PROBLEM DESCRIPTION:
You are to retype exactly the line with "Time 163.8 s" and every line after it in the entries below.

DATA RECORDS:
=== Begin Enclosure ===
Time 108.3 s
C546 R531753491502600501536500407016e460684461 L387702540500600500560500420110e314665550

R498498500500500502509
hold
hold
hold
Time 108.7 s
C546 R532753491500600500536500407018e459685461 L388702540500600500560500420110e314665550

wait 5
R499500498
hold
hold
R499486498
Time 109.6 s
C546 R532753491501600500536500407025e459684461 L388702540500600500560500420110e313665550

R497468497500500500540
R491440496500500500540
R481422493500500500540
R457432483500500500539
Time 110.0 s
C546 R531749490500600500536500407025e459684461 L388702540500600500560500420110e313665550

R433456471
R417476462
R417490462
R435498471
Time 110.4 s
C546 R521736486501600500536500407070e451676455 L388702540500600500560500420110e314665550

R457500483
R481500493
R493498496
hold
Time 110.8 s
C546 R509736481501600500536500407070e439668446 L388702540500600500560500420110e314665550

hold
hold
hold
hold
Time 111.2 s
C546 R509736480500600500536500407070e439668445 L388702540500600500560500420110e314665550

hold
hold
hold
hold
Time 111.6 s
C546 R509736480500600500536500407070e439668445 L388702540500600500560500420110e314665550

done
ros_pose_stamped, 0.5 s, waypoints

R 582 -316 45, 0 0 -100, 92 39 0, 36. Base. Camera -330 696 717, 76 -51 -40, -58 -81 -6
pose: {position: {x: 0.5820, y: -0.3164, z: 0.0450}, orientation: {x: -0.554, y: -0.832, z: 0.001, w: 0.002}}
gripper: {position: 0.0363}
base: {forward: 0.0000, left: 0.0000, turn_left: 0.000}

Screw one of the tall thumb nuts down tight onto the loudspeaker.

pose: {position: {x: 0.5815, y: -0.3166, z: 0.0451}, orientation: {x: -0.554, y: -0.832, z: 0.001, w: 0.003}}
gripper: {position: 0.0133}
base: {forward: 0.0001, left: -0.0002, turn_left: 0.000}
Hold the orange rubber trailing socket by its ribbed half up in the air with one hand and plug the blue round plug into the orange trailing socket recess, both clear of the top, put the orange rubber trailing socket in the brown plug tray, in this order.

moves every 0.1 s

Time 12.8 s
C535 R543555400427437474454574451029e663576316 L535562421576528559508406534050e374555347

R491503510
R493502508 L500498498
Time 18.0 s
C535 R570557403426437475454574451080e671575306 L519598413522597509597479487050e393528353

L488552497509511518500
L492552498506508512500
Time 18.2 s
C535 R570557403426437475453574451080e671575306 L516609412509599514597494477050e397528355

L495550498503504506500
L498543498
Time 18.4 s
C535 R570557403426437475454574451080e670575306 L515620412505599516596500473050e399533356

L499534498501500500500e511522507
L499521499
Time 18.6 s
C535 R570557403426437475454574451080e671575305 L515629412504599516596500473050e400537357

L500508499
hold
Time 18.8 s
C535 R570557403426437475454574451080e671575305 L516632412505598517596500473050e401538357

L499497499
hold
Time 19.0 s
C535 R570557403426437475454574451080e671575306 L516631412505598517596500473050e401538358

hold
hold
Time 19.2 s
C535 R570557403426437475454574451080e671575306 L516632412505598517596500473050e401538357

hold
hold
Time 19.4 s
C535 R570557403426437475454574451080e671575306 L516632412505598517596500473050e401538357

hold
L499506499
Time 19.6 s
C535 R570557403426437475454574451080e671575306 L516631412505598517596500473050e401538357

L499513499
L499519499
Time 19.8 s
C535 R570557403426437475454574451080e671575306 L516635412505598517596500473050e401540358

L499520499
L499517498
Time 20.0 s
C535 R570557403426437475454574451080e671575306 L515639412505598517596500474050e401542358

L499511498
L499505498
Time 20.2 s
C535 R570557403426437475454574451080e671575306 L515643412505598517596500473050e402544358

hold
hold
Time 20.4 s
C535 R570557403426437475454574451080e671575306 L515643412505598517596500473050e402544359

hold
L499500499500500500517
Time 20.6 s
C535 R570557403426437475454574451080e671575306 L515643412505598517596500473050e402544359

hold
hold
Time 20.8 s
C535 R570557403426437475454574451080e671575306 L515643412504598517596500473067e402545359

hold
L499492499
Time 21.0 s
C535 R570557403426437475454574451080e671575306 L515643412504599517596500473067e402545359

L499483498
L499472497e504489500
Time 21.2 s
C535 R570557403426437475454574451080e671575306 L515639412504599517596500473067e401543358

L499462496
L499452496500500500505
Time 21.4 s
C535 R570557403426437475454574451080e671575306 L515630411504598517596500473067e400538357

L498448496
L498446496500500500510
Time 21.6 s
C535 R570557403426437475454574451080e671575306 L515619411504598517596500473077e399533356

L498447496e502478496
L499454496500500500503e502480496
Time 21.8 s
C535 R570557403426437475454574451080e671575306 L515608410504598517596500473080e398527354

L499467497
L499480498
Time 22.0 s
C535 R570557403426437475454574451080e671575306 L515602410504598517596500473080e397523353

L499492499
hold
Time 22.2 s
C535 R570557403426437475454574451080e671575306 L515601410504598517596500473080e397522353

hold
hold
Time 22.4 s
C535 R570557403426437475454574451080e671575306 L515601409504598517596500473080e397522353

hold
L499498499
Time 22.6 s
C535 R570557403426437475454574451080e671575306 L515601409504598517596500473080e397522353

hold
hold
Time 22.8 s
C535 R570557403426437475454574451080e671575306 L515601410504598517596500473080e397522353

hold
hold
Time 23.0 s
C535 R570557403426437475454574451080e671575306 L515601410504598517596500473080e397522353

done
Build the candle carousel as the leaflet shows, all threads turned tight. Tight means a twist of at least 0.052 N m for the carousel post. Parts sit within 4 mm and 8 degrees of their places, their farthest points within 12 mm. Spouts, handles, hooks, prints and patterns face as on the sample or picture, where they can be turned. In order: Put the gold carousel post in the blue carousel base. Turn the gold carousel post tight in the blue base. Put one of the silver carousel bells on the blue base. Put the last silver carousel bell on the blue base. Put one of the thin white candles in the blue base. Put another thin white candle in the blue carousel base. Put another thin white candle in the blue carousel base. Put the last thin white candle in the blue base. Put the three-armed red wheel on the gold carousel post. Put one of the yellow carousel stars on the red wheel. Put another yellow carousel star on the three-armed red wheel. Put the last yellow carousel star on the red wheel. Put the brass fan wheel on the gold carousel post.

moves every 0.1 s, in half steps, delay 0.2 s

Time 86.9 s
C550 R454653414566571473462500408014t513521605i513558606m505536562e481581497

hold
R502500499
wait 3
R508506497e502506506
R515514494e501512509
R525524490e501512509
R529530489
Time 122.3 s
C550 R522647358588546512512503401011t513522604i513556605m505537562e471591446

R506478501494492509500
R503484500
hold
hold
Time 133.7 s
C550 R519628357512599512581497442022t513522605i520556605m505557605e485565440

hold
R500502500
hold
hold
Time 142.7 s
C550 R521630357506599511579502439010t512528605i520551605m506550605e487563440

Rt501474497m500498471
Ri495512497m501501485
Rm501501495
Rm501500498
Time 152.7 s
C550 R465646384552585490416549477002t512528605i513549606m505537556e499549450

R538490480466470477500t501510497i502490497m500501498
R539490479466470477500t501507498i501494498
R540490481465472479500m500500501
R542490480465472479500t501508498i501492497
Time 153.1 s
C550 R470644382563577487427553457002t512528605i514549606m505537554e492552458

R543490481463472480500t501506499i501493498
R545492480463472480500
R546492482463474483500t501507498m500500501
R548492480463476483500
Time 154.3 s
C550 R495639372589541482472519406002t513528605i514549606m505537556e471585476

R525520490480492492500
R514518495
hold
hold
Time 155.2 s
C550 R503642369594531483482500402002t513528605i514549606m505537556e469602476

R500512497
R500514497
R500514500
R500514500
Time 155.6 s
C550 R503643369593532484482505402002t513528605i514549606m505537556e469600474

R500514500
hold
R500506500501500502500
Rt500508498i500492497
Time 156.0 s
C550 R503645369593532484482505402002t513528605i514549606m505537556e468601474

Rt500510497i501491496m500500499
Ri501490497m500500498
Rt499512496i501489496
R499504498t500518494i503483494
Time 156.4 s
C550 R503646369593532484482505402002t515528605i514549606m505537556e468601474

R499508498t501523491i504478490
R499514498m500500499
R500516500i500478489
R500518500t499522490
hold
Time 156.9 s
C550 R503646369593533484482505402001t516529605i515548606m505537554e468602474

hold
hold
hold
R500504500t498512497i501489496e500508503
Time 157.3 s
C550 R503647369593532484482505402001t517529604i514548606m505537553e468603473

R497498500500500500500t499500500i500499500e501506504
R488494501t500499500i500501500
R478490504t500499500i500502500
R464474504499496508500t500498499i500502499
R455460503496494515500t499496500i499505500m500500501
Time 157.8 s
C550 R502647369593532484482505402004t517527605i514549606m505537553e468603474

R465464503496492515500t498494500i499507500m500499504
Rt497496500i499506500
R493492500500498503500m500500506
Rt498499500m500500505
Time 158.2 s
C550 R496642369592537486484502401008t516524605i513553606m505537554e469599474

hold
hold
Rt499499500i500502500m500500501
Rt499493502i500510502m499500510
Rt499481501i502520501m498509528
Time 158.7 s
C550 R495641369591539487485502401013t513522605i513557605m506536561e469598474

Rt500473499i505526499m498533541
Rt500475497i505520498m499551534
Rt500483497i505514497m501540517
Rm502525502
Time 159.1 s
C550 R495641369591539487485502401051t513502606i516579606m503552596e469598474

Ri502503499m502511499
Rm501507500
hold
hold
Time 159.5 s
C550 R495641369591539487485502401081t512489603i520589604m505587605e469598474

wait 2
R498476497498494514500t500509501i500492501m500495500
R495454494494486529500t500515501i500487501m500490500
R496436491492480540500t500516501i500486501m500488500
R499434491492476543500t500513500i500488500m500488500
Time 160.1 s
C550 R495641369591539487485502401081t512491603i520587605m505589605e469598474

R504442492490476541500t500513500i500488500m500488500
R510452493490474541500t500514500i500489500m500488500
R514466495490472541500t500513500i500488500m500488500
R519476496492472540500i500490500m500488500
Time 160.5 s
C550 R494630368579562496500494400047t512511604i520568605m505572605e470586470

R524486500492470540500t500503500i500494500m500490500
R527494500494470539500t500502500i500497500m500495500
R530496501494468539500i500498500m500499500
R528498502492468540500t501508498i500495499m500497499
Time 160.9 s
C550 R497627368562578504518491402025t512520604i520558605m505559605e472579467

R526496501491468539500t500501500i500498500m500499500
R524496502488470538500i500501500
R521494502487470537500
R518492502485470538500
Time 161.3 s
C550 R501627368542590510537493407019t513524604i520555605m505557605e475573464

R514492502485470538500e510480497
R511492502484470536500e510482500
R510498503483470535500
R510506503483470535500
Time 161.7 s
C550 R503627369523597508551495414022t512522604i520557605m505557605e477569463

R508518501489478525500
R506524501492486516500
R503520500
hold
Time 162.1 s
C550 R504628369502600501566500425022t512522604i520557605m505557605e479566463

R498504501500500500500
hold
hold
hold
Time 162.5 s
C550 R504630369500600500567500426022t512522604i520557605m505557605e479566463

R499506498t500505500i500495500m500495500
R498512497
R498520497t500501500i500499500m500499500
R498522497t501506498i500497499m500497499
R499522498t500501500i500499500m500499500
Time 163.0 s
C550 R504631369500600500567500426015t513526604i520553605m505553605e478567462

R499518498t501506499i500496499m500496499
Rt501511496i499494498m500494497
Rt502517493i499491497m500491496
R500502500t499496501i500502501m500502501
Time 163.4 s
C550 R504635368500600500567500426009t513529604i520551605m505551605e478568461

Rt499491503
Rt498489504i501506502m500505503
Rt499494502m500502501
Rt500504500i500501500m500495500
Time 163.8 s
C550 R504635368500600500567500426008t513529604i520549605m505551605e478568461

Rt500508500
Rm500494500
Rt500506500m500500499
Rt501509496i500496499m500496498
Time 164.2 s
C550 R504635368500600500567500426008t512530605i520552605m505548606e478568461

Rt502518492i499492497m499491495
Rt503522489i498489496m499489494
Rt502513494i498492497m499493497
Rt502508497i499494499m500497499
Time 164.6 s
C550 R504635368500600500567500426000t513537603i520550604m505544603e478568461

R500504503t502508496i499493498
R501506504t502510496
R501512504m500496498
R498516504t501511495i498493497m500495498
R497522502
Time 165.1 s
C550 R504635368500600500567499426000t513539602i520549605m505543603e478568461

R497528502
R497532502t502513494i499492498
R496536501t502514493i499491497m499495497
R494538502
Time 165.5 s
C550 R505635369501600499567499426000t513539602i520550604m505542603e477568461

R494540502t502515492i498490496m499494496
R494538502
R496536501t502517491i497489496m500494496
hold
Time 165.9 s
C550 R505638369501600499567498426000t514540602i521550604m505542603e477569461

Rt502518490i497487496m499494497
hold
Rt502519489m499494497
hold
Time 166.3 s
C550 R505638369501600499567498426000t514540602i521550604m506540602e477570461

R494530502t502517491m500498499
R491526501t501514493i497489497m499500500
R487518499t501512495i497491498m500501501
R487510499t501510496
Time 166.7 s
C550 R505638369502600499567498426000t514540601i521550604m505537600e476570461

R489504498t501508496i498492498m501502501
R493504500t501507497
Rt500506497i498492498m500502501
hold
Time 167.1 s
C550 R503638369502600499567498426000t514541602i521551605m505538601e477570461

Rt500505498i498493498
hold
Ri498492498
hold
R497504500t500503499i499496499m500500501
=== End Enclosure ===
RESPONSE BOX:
Time 163.8 s
C550 R504635368500600500567500426008t513529604i520549605m505551605e478568461

Rt500508500
Rm500494500
Rt500506500m500500499
Rt501509496i500496499m500496498
Time 164.2 s
C550 R504635368500600500567500426008t512530605i520552605m505548606e478568461

Rt502518492i499492497m499491495
Rt503522489i498489496m499489494
Rt502513494i498492497m499493497
Rt502508497i499494499m500497499
Time 164.6 s
C550 R504635368500600500567500426000t513537603i520550604m505544603e478568461

R500504503t502508496i499493498
R501506504t502510496
R501512504m500496498
R498516504t501511495i498493497m500495498
R497522502
Time 165.1 s
C550 R504635368500600500567499426000t513539602i520549605m505543603e478568461

R497528502
R497532502t502513494i499492498
R496536501t502514493i499491497m499495497
R494538502
Time 165.5 s
C550 R505635369501600499567499426000t513539602i520550604m505542603e477568461

R494540502t502515492i498490496m499494496
R494538502
R496536501t502517491i497489496m500494496
hold
Time 165.9 s
C550 R505638369501600499567498426000t514540602i521550604m505542603e477569461

Rt502518490i497487496m499494497
hold
Rt502519489m499494497
hold
Time 166.3 s
C550 R505638369501600499567498426000t514540602i521550604m506540602e477570461

R494530502t502517491m500498499
R491526501t501514493i497489497m499500500
R487518499t501512495i497491498m500501501
R487510499t501510496
Time 166.7 s
C550 R505638369502600499567498426000t514540601i521550604m505537600e476570461

R489504498t501508496i498492498m501502501
R493504500t501507497
Rt500506497i498492498m500502501
hold
Time 167.1 s
C550 R503638369502600499567498426000t514541602i521551605m505538601e477570461

Rt500505498i498493498
hold
Ri498492498
hold
R497504500t500503499i499496499m500500501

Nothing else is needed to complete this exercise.